Sands of Sorra

posted Feb 22, 2016, 7:41 AM by Jean-Paul Tertocha   [ updated Nov 2, 2016, 7:48 AM ]



     Diven Mestersan gazed over the desolate, desert like terrain

outside the northern view plate of his outpost.  Just on the other

side of his lodging, due south, was a dark lush jungle.  The only

difference from a jungle on Earth was the reddish o range tint of

the foliage.  Furthermore some of the plants had a peculiar shape.

The tall ones looking as though they were hands reaching for the

yellowish-white double sun of the planet Earth people called Sorra.

    Slung out in the far reaches of the Milky Way, Sorra was a

prominent interest to Earth's scientists.  This planet had life

forms that is far too advanced for the age of the system.
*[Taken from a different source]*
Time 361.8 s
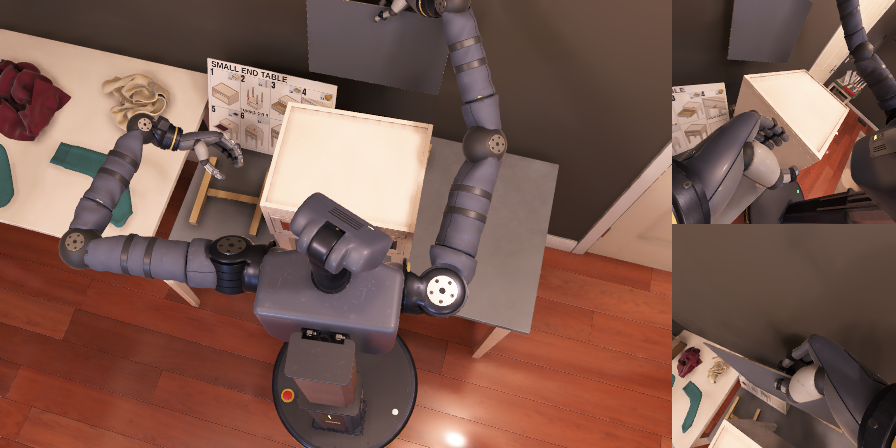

So the

scholars of Earth flocked to the planet to find out why the life

forms were flourishing on a planet with such a young sun.  The

scientists were also eager to find out why the life forms resembled

the Earth's.

    The desert which Diven was gazing at through the view plate was

another fascination for the scientists.  The odd thing about the

barren land was that it ended at an abrupt line.  The jungle then

took over from that spot to cover the rest of the planet.  It

looked as though someone had drawn a line and placed a desert on one

side and a jungle on the other.  The smooth border occurred

completely around the fifty square kilometers the desert area

occupied.

    Diven and his couple, Vis Linser, were stationed at the southern

tip of the desert.  She was out in the field gathering some data to

bring back.  She was to return with more samples of the desert's

rocky landscape for analysis.  He was beginning t o worry.  Vis was

late in returning from her information gathering trip.  'She could

handle herself pretty well',  Diven thought to himself.  So there is

no need to worry.

   He was wasting time looking out the view plate and daydreaming.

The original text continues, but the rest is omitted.